Now for every node j which was declared eventually safe, we'll process them in a queue. We'll look at all parents i = rgraph[j] and remove the edge (i, j) from the graph (from graph). If this causes the graph to have no outgoing edges graph[i], then we'll declare it eventually safe and add it to our queue.

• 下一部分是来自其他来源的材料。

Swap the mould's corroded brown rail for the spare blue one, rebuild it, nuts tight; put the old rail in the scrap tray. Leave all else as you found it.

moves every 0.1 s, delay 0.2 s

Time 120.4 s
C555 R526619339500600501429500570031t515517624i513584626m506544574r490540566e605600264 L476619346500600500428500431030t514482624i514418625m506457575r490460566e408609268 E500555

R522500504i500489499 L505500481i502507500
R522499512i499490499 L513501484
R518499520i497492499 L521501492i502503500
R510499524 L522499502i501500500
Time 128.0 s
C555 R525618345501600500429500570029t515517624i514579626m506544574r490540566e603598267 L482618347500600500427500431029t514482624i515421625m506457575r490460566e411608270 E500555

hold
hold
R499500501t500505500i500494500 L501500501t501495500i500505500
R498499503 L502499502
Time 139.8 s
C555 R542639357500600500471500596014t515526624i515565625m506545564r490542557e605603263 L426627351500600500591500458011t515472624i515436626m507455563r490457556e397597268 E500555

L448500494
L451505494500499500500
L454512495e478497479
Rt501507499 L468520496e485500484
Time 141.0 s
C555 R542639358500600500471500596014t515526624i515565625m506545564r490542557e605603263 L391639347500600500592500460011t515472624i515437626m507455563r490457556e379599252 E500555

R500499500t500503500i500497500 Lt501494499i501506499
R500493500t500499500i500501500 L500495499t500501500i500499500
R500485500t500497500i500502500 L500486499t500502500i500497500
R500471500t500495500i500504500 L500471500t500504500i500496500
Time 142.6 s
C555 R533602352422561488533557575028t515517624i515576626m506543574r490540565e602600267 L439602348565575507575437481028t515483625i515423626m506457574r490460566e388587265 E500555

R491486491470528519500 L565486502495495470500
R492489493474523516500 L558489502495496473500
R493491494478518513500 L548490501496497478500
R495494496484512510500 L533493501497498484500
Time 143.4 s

这个算法还是很聪明的: 当你从一个safe的j地方出发, 向上找到了i, 那么只要你要检查的是当我把ij这条path给remove掉之后, i剩下的edge是不是没有了; 当然了, 因为实际上有好多个sink, 以及safe的node, 所以最后这个要是一个循环操作: 当j把i的ij给remove之后, 如果i还有其他的out edge, 不代表i就有问题: 必须所有的j都处理完了之后, 如果还剩了i->?, 那么就是有问题了;

其实这个做法本质上有点像UF? 因为这题是多个sink, 所以最后估计让你写UF, 也是这样写;

所以这题的reversed adjacency list想到去做, 是一个很重要的思路;

Also, we'll keep track of everything we ever added to the queue, so we can read off the answer in sorted order later.

这个算法整体设计还算是比较复杂的了;

class Solution {  
    public List<Integer> eventualSafeNodes(int[][] G) {  
        int N = G.length;  
        boolean[] safe = new boolean[N];  

        List<Set<Integer>> graph = new ArrayList();  
        List<Set<Integer>> rgraph = new ArrayList();  
        for (int i = 0; i < N; ++i) {  
            graph.add(new HashSet());  
            rgraph.add(new HashSet());  
        }  

        Queue<Integer> queue = new LinkedList();  

        for (int i = 0; i < N; ++i) {  
            if (G[i].length == 0)  
                queue.offer(i);  
            for (int j: G[i]) {  
                graph.get(i).add(j);  
                rgraph.get(j).add(i);  
            }  
        }  

        while (!queue.isEmpty()) {  
            int j = queue.poll();  
            safe[j] = true;  
            for (int i: rgraph.get(j)) {  
                graph.get(i).remove(j);  
                if (graph.get(i).isEmpty())  
                    queue.offer(i);  
            }  
        }  

        List<Integer> ans = new ArrayList();  
        for (int i = 0; i < N; ++i) if (safe[i])  
            ans.add(i);  

        return ans;  
    }  
}

其实也不复杂;

hash for O(1) remove

算法本身设计的还是很完整优雅的, 尤其是你看出来没有, 他graph和rgraph里面为什么要用HashSet? 因为他后面有一个remove的操作, 这个在hash结构里面才能做到一个O(1)的复杂度, 这个也都是很多值得学习的小技巧;

如果不理解这个算法的正确性, 可以看下面这个图: 红圈代表被enqueue了, 然后红色数字代表被enqueue的次序(展示一个queue算法的trace画法):

可以看到4这个点比3后enqueue, 就是因为4有两个sink;

2018-05-01 19:25:13 这个算法如果自己写, 容易踩坑的一个地方在于, 比如我处理1, 然后处理2, 然后2处理完了之后, 我一看, 诶3是安全的, 然后这个时候我可能想着立刻很eager的把3的parent link也全都删了, 但是这样最后写出来的算法我感觉应该就没有他这里这个漂亮了;
当然, 也不是说这样做就一定不对; 但是如果在写之前对整个算法的思路清晰一点, 应该还是最好能避免这个eager process到底的思路比较好;

Approach #2: Depth-First Search [Accepted]

Intuition

As in Approach #1, the crux of the problem is whether you reach a cycle or not.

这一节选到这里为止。